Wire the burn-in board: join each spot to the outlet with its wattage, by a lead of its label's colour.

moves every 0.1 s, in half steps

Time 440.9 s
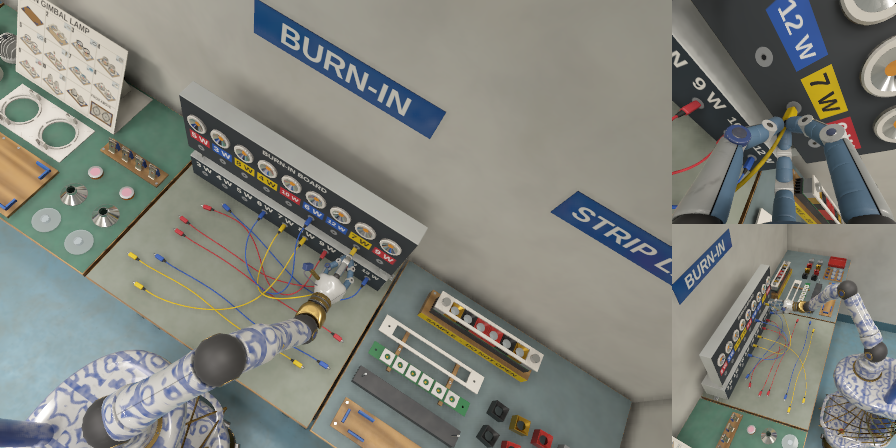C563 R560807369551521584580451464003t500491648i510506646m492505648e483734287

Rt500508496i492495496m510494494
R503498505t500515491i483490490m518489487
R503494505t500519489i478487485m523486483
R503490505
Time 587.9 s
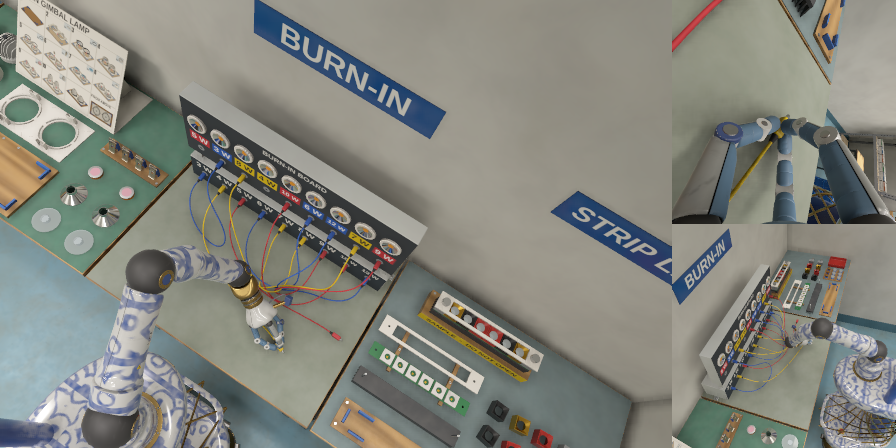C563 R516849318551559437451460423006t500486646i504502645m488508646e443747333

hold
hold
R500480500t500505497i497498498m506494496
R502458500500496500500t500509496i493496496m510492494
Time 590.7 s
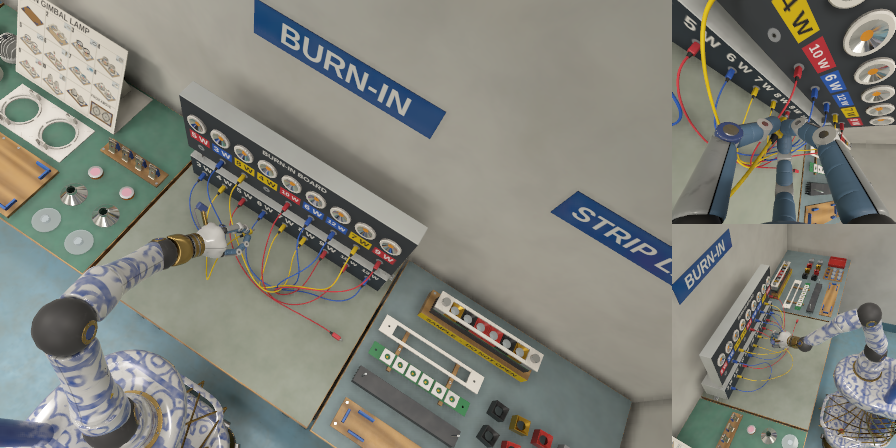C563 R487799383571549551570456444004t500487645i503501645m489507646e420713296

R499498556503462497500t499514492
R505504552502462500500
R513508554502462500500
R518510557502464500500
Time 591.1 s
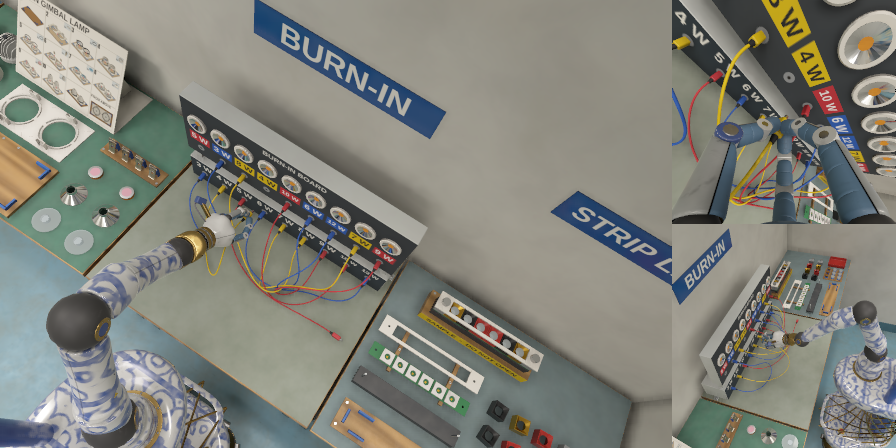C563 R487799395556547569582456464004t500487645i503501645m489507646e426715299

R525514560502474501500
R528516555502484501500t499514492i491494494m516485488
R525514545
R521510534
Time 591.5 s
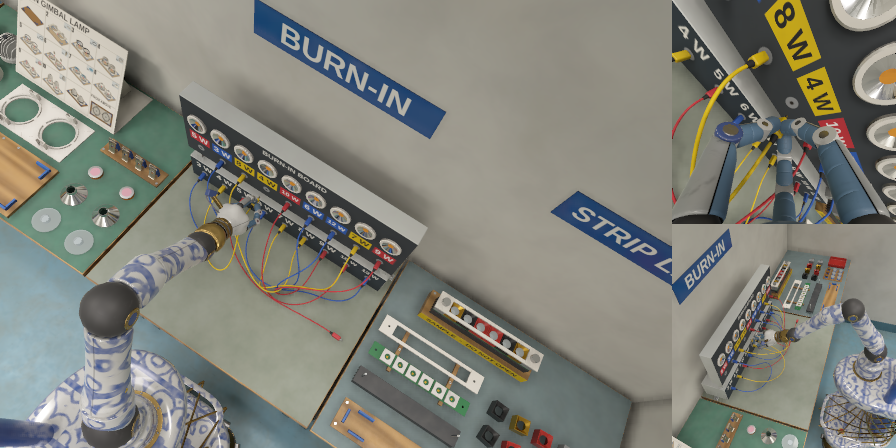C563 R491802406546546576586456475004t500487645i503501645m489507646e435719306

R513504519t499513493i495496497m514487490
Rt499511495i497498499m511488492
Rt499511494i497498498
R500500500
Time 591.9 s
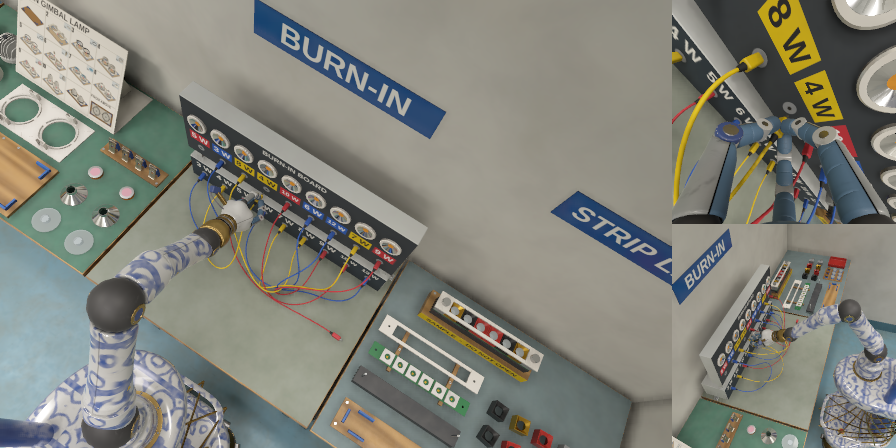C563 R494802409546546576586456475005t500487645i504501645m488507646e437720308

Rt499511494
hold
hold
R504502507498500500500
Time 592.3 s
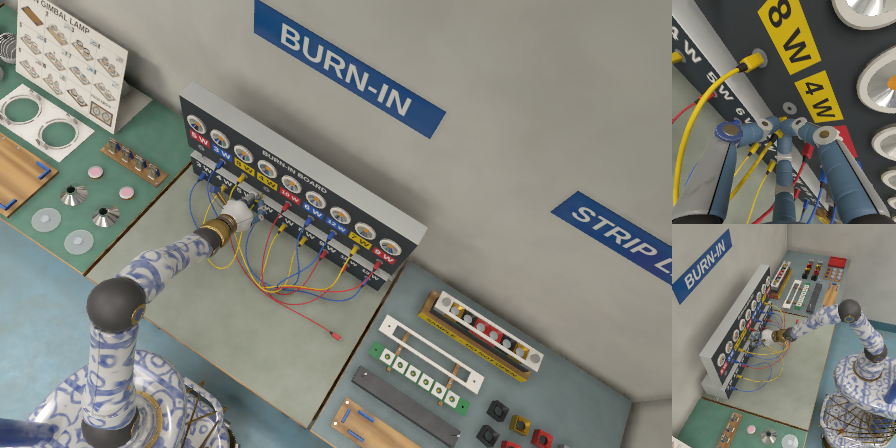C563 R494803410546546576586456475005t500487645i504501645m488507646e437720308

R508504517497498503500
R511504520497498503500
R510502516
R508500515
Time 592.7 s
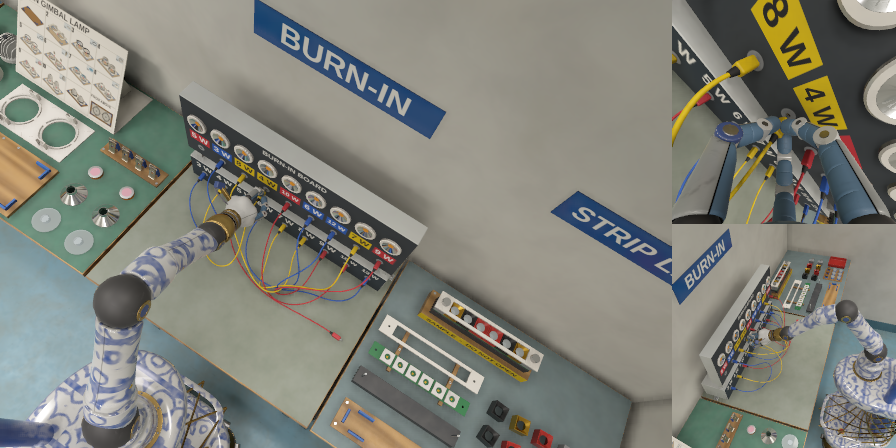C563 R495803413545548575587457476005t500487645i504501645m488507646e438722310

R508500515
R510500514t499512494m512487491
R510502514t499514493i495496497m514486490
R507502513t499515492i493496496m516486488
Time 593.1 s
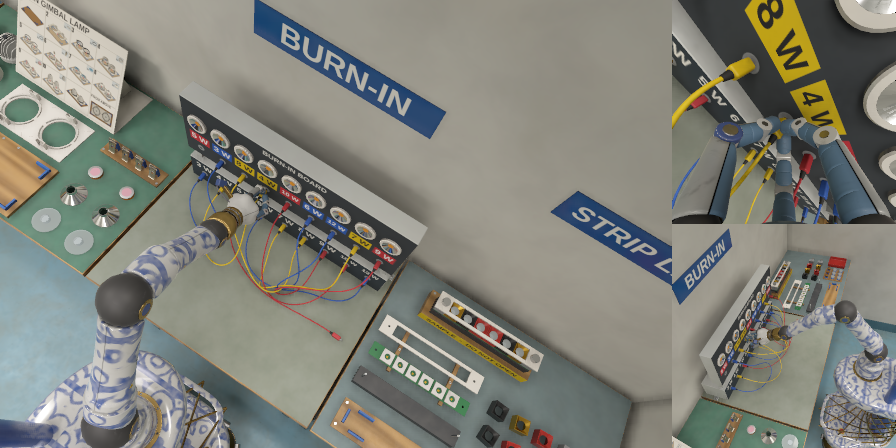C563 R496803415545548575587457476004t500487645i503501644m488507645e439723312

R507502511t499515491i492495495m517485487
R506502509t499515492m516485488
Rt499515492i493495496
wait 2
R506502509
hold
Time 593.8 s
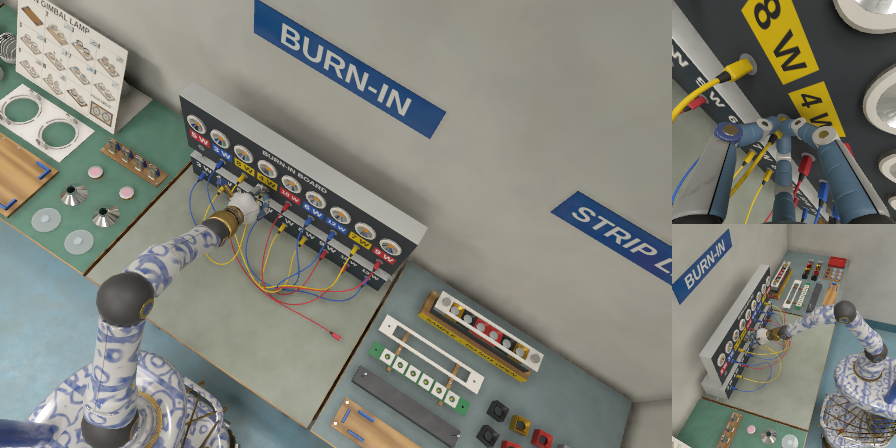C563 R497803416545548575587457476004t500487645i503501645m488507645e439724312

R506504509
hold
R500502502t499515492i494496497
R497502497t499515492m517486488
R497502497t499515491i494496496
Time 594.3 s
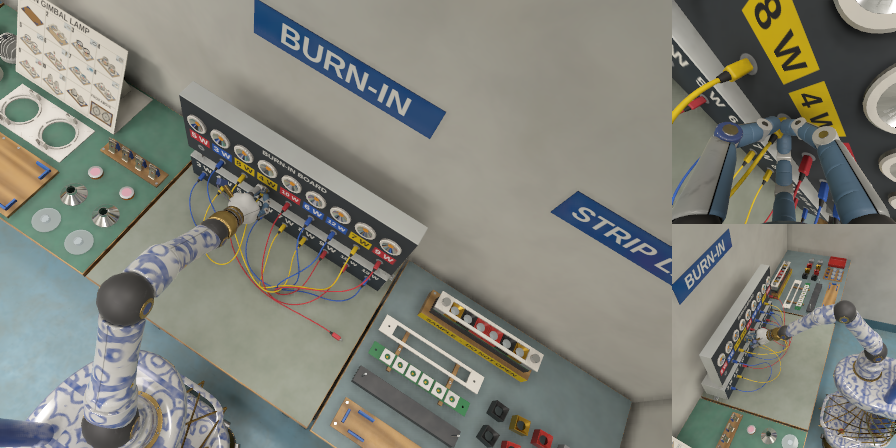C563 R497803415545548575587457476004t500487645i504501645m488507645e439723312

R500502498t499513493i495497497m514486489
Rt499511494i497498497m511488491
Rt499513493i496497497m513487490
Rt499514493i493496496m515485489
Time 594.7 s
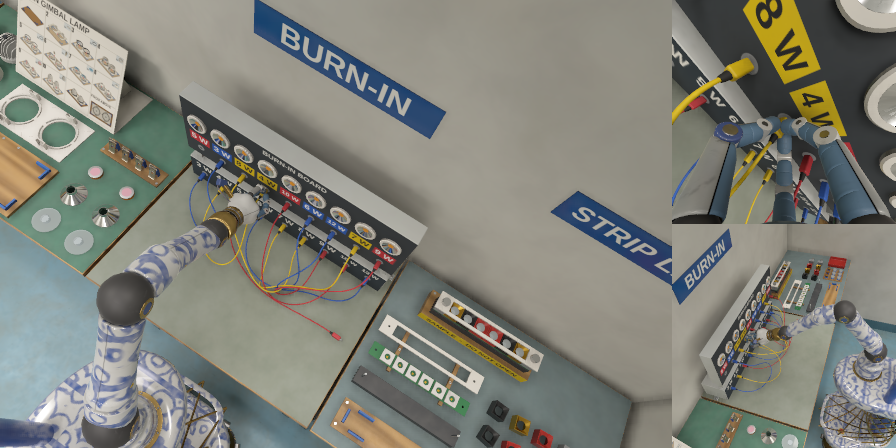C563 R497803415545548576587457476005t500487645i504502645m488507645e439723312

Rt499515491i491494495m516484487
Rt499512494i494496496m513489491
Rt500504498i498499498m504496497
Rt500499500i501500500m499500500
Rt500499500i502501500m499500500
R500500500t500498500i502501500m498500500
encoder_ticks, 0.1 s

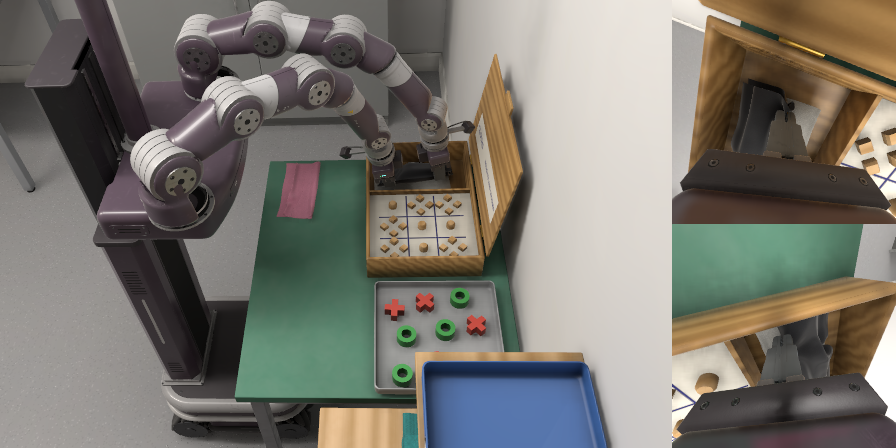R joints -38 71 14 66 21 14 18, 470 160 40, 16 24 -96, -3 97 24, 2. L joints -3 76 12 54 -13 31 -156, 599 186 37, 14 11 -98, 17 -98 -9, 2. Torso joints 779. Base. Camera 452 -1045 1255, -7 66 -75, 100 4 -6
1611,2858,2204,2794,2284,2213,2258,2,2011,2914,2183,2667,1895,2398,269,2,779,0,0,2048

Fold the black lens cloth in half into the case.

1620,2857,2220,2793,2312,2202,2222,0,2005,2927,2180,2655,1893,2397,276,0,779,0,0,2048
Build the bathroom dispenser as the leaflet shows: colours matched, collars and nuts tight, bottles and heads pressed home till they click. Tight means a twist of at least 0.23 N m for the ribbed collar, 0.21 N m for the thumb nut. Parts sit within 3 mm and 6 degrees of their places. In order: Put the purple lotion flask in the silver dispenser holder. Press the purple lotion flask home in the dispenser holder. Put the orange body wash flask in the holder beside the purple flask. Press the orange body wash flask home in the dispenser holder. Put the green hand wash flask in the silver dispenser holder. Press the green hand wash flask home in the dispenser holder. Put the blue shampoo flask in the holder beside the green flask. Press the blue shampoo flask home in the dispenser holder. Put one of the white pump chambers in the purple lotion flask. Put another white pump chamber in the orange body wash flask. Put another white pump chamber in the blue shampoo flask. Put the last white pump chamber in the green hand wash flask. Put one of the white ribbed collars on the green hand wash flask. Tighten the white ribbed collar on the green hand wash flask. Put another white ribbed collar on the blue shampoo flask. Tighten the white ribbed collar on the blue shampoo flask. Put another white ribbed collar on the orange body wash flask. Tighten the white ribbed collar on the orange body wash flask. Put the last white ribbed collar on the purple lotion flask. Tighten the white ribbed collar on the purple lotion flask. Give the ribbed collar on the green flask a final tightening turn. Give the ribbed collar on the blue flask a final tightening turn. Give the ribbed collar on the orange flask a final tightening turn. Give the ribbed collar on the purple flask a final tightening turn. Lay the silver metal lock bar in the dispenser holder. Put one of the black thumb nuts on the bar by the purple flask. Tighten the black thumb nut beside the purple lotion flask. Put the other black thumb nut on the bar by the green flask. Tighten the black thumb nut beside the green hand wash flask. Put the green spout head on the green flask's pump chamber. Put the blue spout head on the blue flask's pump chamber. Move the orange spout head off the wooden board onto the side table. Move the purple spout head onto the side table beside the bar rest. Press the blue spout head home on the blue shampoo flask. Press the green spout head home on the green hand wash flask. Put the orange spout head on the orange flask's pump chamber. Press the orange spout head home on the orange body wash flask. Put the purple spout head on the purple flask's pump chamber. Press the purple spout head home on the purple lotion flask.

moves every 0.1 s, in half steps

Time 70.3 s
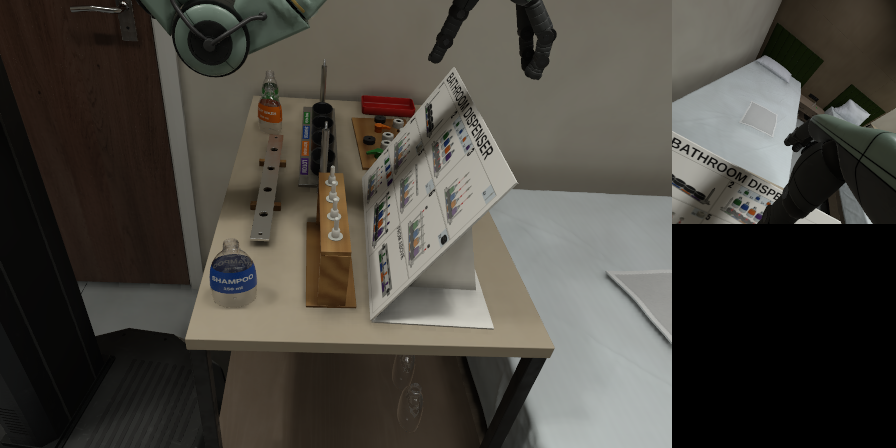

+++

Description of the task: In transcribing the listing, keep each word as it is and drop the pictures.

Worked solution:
Wire the burn-in board: join each spot to the outlet with its wattage, by a lead of its label's colour.

moves every 0.1 s, in half steps

Time 440.9 s
C563 R560807369551521584580451464003t500491648i510506646m492505648e483734287

Rt500508496i492495496m510494494
R503498505t500515491i483490490m518489487
R503494505t500519489i478487485m523486483
R503490505
Time 587.9 s
C563 R516849318551559437451460423006t500486646i504502645m488508646e443747333

hold
hold
R500480500t500505497i497498498m506494496
R502458500500496500500t500509496i493496496m510492494
Time 590.7 s
C563 R487799383571549551570456444004t500487645i503501645m489507646e420713296

R499498556503462497500t499514492
R505504552502462500500
R513508554502462500500
R518510557502464500500
Time 591.1 s
C563 R487799395556547569582456464004t500487645i503501645m489507646e426715299

R525514560502474501500
R528516555502484501500t499514492i491494494m516485488
R525514545
R521510534
Time 591.5 s
C563 R491802406546546576586456475004t500487645i503501645m489507646e435719306

R513504519t499513493i495496497m514487490
Rt499511495i497498499m511488492
Rt499511494i497498498
R500500500
Time 591.9 s
C563 R494802409546546576586456475005t500487645i504501645m488507646e437720308

Rt499511494
hold
hold
R504502507498500500500
Time 592.3 s
C563 R494803410546546576586456475005t500487645i504501645m488507646e437720308

R508504517497498503500
R511504520497498503500
R510502516
R508500515
Time 592.7 s
C563 R495803413545548575587457476005t500487645i504501645m488507646e438722310

R508500515
R510500514t499512494m512487491
R510502514t499514493i495496497m514486490
R507502513t499515492i493496496m516486488
Time 593.1 s
C563 R496803415545548575587457476004t500487645i503501644m488507645e439723312

R507502511t499515491i492495495m517485487
R506502509t499515492m516485488
Rt499515492i493495496
wait 2
R506502509
hold
Time 593.8 s
C563 R497803416545548575587457476004t500487645i503501645m488507645e439724312

R506504509
hold
R500502502t499515492i494496497
R497502497t499515492m517486488
R497502497t499515491i494496496
Time 594.3 s
C563 R497803415545548575587457476004t500487645i504501645m488507645e439723312

R500502498t499513493i495497497m514486489
Rt499511494i497498497m511488491
Rt499513493i496497497m513487490
Rt499514493i493496496m515485489
Time 594.7 s
C563 R497803415545548576587457476005t500487645i504502645m488507645e439723312

Rt499515491i491494495m516484487
Rt499512494i494496496m513489491
Rt500504498i498499498m504496497
Rt500499500i501500500m499500500
Rt500499500i502501500m499500500
R500500500t500498500i502501500m498500500
encoder_ticks, 0.1 s

R joints -38 71 14 66 21 14 18, 470 160 40, 16 24 -96, -3 97 24, 2. L joints -3 76 12 54 -13 31 -156, 599 186 37, 14 11 -98, 17 -98 -9, 2. Torso joints 779. Base. Camera 452 -1045 1255, -7 66 -75, 100 4 -6
1611,2858,2204,2794,2284,2213,2258,2,2011,2914,2183,2667,1895,2398,269,2,779,0,0,2048

Fold the black lens cloth in half into the case.

1620,2857,2220,2793,2312,2202,2222,0,2005,2927,2180,2655,1893,2397,276,0,779,0,0,2048
Build the bathroom dispenser as the leaflet shows: colours matched, collars and nuts tight, bottles and heads pressed home till they click. Tight means a twist of at least 0.23 N m for the ribbed collar, 0.21 N m for the thumb nut. Parts sit within 3 mm and 6 degrees of their places. In order: Put the purple lotion flask in the silver dispenser holder. Press the purple lotion flask home in the dispenser holder. Put the orange body wash flask in the holder beside the purple flask. Press the orange body wash flask home in the dispenser holder. Put the green hand wash flask in the silver dispenser holder. Press the green hand wash flask home in the dispenser holder. Put the blue shampoo flask in the holder beside the green flask. Press the blue shampoo flask home in the dispenser holder. Put one of the white pump chambers in the purple lotion flask. Put another white pump chamber in the orange body wash flask. Put another white pump chamber in the blue shampoo flask. Put the last white pump chamber in the green hand wash flask. Put one of the white ribbed collars on the green hand wash flask. Tighten the white ribbed collar on the green hand wash flask. Put another white ribbed collar on the blue shampoo flask. Tighten the white ribbed collar on the blue shampoo flask. Put another white ribbed collar on the orange body wash flask. Tighten the white ribbed collar on the orange body wash flask. Put the last white ribbed collar on the purple lotion flask. Tighten the white ribbed collar on the purple lotion flask. Give the ribbed collar on the green flask a final tightening turn. Give the ribbed collar on the blue flask a final tightening turn. Give the ribbed collar on the orange flask a final tightening turn. Give the ribbed collar on the purple flask a final tightening turn. Lay the silver metal lock bar in the dispenser holder. Put one of the black thumb nuts on the bar by the purple flask. Tighten the black thumb nut beside the purple lotion flask. Put the other black thumb nut on the bar by the green flask. Tighten the black thumb nut beside the green hand wash flask. Put the green spout head on the green flask's pump chamber. Put the blue spout head on the blue flask's pump chamber. Move the orange spout head off the wooden board onto the side table. Move the purple spout head onto the side table beside the bar rest. Press the blue spout head home on the blue shampoo flask. Press the green spout head home on the green hand wash flask. Put the orange spout head on the orange flask's pump chamber. Press the orange spout head home on the orange body wash flask. Put the purple spout head on the purple flask's pump chamber. Press the purple spout head home on the purple lotion flask.

moves every 0.1 s, in half steps

Time 70.3 s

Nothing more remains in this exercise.